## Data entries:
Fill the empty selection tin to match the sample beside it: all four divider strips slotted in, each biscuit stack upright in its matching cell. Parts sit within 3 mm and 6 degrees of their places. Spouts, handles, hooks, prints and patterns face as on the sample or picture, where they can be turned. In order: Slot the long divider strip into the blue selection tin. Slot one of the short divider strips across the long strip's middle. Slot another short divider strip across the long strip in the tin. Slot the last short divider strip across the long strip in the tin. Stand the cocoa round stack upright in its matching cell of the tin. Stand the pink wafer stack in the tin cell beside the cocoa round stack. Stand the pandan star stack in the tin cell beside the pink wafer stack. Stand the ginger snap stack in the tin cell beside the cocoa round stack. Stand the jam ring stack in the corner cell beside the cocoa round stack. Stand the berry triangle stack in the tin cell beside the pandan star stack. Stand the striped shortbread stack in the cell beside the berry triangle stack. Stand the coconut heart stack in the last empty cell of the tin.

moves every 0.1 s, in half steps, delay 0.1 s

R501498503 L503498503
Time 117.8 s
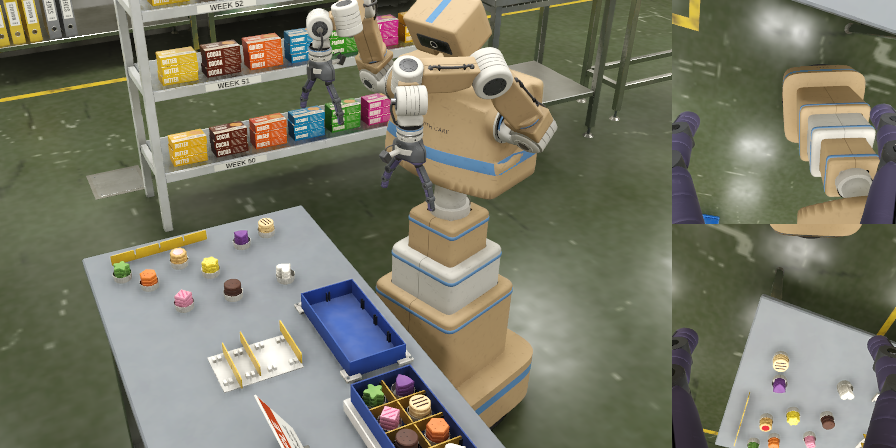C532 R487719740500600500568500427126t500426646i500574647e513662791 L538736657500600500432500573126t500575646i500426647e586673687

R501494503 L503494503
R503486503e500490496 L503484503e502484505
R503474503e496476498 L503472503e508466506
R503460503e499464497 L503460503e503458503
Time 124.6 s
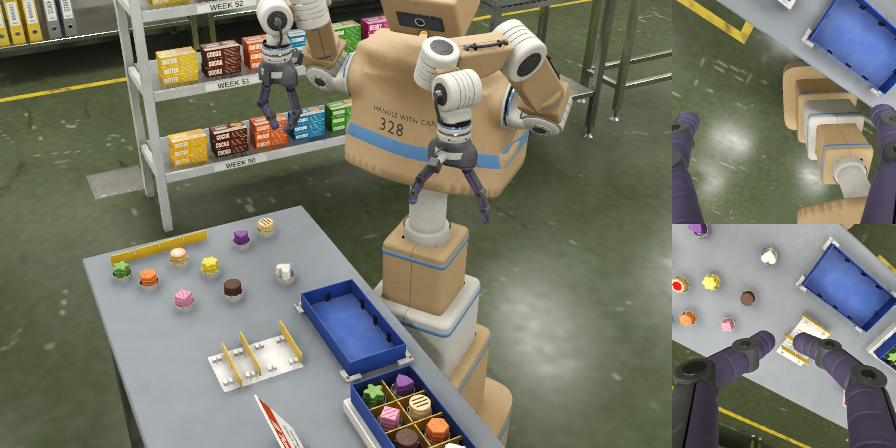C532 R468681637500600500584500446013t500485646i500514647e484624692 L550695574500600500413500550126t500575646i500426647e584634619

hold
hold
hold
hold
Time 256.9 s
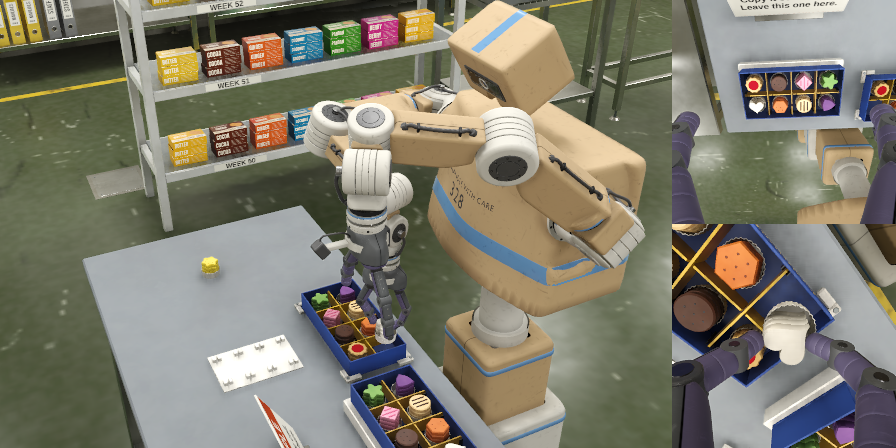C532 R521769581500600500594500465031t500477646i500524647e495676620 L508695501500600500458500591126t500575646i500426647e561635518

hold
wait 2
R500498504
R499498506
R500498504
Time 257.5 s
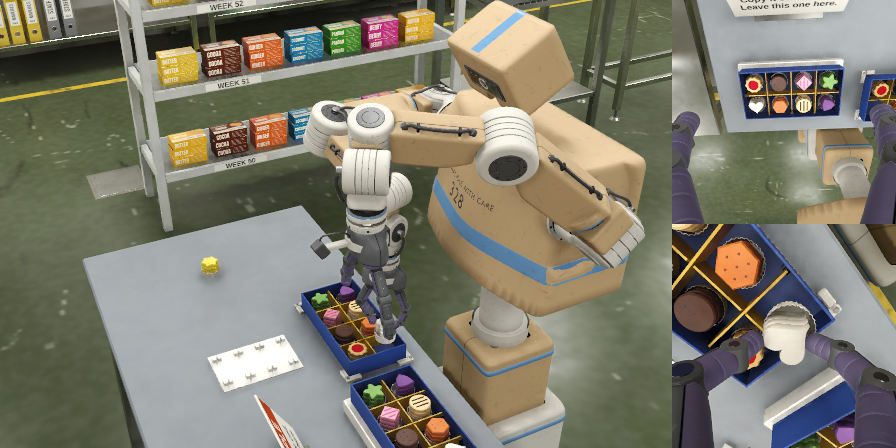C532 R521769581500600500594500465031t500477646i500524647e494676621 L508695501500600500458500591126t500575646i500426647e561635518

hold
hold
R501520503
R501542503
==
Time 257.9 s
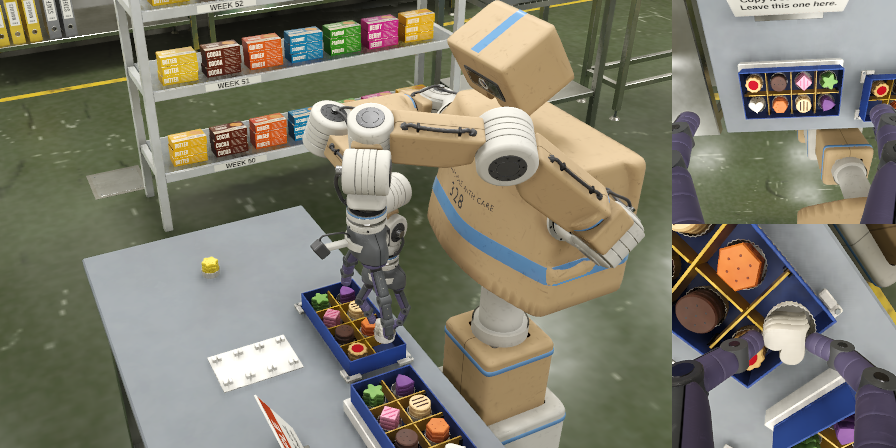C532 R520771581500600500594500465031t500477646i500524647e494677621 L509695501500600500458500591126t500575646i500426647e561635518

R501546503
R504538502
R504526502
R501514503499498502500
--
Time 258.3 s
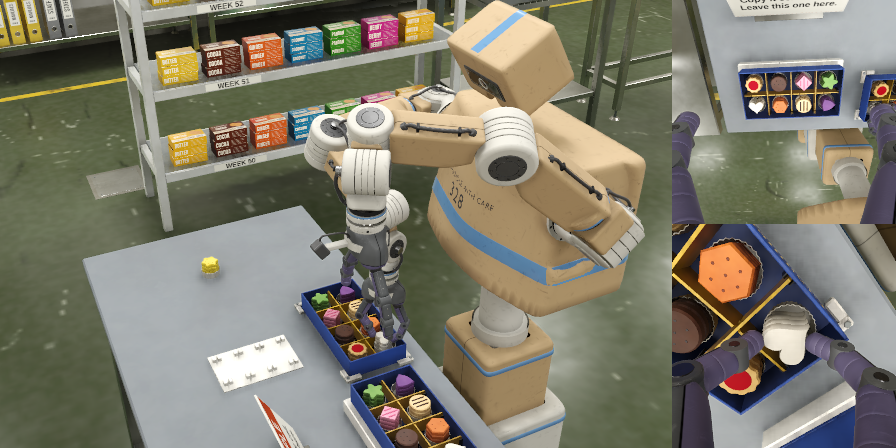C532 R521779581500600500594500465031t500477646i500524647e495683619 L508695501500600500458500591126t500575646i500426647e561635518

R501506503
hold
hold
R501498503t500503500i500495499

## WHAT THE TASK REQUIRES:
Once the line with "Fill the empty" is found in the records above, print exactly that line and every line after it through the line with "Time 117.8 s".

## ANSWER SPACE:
Fill the empty selection tin to match the sample beside it: all four divider strips slotted in, each biscuit stack upright in its matching cell. Parts sit within 3 mm and 6 degrees of their places. Spouts, handles, hooks, prints and patterns face as on the sample or picture, where they can be turned. In order: Slot the long divider strip into the blue selection tin. Slot one of the short divider strips across the long strip's middle. Slot another short divider strip across the long strip in the tin. Slot the last short divider strip across the long strip in the tin. Stand the cocoa round stack upright in its matching cell of the tin. Stand the pink wafer stack in the tin cell beside the cocoa round stack. Stand the pandan star stack in the tin cell beside the pink wafer stack. Stand the ginger snap stack in the tin cell beside the cocoa round stack. Stand the jam ring stack in the corner cell beside the cocoa round stack. Stand the berry triangle stack in the tin cell beside the pandan star stack. Stand the striped shortbread stack in the cell beside the berry triangle stack. Stand the coconut heart stack in the last empty cell of the tin.

moves every 0.1 s, in half steps, delay 0.1 s

R501498503 L503498503
Time 117.8 s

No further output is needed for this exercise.